Just under two-thirds of the applications were approved, while a quarter were rejected as erroneous.

The upshot was a saving to the taxpayer of £2.4 million, although some of the erroneous applicants were signposted to other support schemes which they were eligible for.

Unprecedented

All councils in the UK were tasked with administering unprecedented amounts of financial support at speed as central Governments sought to keep the economy on life support last year and early this year.

Fraudsters targeted the system – including in Swansea – posing as well-known pizza outlets, pub chains and department stores to get their mitts on the money.

In some cases the fraudsters used the identities of company finance directors in the hope of persuading council teams to hand over grants.

The figures detailed in the report don’t cover the full spectrum of grants, loans and other Covid support which the council has administered over the past 15 months. The combined value of all these measures, which helped more than 4,000 Swansea business, is around £130 million.

Council leader Rob Stewart said officers would clamp down on fraud wherever it was detected.

“We were among the quickest at handing out funds to those who were eligible,” he said.

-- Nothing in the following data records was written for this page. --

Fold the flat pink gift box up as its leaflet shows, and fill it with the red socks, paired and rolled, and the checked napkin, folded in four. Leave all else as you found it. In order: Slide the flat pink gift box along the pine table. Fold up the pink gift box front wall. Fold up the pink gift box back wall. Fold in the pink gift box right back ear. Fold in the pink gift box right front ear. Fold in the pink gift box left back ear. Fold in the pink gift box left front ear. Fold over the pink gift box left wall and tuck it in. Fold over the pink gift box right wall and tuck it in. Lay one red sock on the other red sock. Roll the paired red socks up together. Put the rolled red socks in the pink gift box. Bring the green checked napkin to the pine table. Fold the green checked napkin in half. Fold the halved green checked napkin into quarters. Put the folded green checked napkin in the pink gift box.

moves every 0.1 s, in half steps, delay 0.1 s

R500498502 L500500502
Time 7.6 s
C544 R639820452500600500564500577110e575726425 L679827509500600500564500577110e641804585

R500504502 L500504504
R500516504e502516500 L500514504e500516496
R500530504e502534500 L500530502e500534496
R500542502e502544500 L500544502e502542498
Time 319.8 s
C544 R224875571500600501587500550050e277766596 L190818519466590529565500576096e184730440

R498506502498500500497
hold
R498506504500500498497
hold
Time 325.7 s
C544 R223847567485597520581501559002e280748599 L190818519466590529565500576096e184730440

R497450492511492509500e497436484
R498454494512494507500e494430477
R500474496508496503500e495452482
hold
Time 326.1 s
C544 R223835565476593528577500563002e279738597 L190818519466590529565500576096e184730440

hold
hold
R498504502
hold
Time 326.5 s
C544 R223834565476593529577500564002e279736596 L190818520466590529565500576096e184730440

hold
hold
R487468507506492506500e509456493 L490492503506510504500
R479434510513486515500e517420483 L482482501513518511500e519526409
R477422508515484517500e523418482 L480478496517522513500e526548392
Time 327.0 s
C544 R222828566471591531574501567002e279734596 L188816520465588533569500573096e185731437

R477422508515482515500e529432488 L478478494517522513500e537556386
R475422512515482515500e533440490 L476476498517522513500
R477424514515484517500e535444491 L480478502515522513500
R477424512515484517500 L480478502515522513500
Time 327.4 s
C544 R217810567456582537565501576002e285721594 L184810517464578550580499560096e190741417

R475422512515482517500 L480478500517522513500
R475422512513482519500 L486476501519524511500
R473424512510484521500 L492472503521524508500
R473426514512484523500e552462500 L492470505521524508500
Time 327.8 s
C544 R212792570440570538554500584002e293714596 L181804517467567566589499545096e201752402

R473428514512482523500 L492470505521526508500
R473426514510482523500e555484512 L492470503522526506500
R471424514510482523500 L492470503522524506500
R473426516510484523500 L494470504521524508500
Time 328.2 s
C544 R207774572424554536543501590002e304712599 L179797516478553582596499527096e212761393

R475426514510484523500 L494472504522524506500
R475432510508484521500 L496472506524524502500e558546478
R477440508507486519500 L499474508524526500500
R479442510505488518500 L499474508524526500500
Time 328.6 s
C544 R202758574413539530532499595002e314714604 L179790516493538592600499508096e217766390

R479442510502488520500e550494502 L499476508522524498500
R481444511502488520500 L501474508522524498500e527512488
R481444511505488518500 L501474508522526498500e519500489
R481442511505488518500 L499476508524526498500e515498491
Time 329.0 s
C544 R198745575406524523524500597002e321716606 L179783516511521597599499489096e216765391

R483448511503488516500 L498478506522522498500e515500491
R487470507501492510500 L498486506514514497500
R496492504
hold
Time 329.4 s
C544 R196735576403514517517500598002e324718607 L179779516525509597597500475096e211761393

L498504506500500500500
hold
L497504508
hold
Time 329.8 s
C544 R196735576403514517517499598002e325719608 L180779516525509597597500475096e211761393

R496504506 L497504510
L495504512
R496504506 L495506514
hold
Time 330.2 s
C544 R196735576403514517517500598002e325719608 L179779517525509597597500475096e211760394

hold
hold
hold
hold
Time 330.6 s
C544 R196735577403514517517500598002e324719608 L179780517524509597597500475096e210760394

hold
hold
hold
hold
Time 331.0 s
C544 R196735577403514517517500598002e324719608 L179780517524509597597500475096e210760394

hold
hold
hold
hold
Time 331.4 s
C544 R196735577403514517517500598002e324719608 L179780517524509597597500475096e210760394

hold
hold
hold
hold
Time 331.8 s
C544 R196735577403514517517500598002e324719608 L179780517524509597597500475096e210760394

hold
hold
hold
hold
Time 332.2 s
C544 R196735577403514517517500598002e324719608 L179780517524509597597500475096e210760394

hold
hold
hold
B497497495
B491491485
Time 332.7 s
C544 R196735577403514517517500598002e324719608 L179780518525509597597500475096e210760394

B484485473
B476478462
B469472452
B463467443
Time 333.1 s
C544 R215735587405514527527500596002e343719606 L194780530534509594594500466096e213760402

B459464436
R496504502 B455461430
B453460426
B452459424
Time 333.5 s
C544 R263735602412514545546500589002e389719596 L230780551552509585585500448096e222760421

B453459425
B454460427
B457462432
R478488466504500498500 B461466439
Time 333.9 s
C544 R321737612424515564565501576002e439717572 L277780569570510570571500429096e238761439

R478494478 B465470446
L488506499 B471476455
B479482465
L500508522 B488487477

“But at the same time fraudsters were submitting grant claims in the hope they’d slip through the net because of the high volume of applications.

“Our counter-fraud team also detected a number of applications from businesses no longer trading, others claiming to occupy premises that they didn’t as well as those posing as business owners they weren’t.”

Fraud alerts were received from South Wales Police and the UK’s National Investigation Service, which tackles organised crime, bribery and corruption affecting the public sector.

Swansea Council’s counter-fraud team also dealt with its more run-of-the-mill cases, such as blue badge and council tax fraud, in 2020-21. Cases rose compared to the previous year, which the council has partly attributed to a new online reporting tool for the public.

Meanwhile, the number of council employee referrals, for things like theft and abuse of flexi-time, dropped to 23 from 34 the previous year.

The annual fraud report showed Swansea Council was not a “soft touch”, said Cllr Stewart.

“Fraud is something that happens in society in general and, like other organisations, councils are targets both by individuals and by more organised criminals.”